The main trust of national planning policy is to focus sustainable economic development and main
town centre uses into existing centres as well as to improve competition between retailers and
enhance consumer choice
2.03
Policy EC4 PPS4 requires LPA’s to pro-actively promote and improve town centres. CWAC (formerly
Vale Royal) have been promoting the principle of major new retail and leisure development at the
subject site since 200 through formal policy approach. This has involved extensive research into
quantitative and qualitative need for Baron’s Quay in accordance with Policy EC1 of PPS4. The LPA has
undertaken a sequential approach to site selection which accords with EC5 of PPS4. Whereby the site
has been identified as the only available, suitable and viable site option available to accommodate the
identified capacity for the town.

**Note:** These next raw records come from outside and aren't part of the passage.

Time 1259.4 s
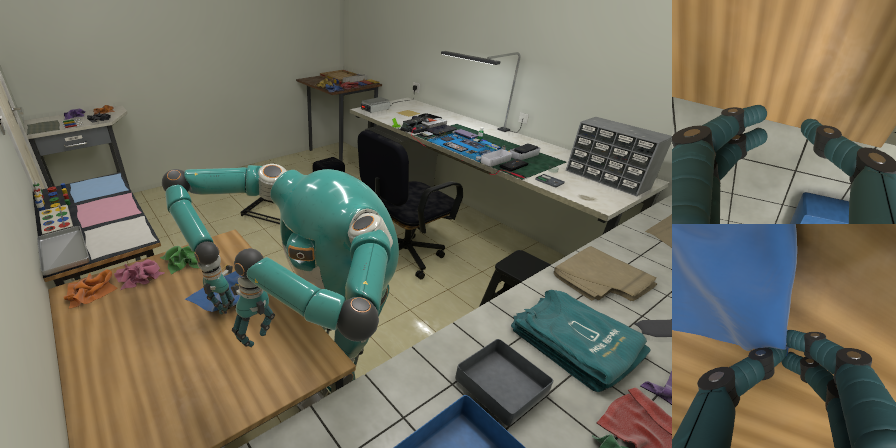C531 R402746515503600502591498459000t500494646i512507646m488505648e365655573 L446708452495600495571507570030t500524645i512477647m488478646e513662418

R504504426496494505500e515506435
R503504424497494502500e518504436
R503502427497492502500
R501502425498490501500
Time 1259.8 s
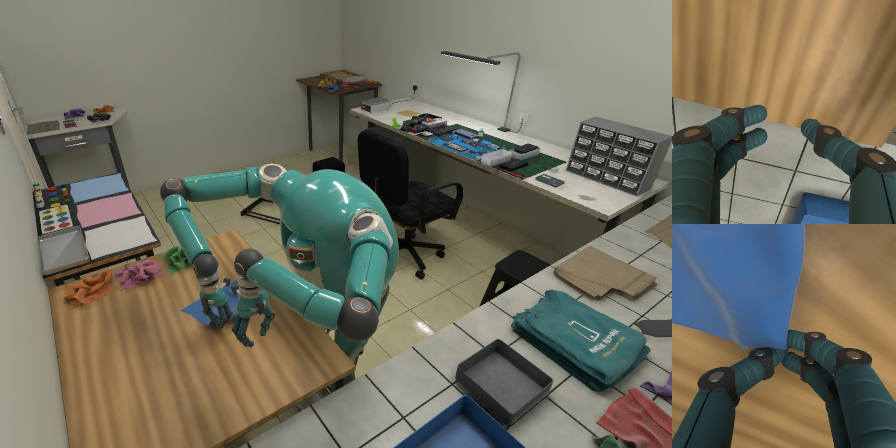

The site’s allocation and implementation will delivery the stepped
change required to improve shopping facilities in Northwich and to reverse decline in the town centre
and re-establish its position in the wider hierarchy.
2.04
PPS4 (Policy EC10) requires all development proposals which involve economic development to be
considered against five impact considerations which relate to the impact on carbon dioxide levels,
accessibility, securing high quality design, economic regeneration and local employment.
2.05
With Baron’s Quay identified as a town centre extension for Northwich it is clear that any scheme in
this location accords with the development plan and therefore the sequential approach does not have
to be satisfied under EC15 of PPS4 WYG believe that the Baron’s Quay site still represents the
sequentially preferable site in Northwich to meet any identified capacity.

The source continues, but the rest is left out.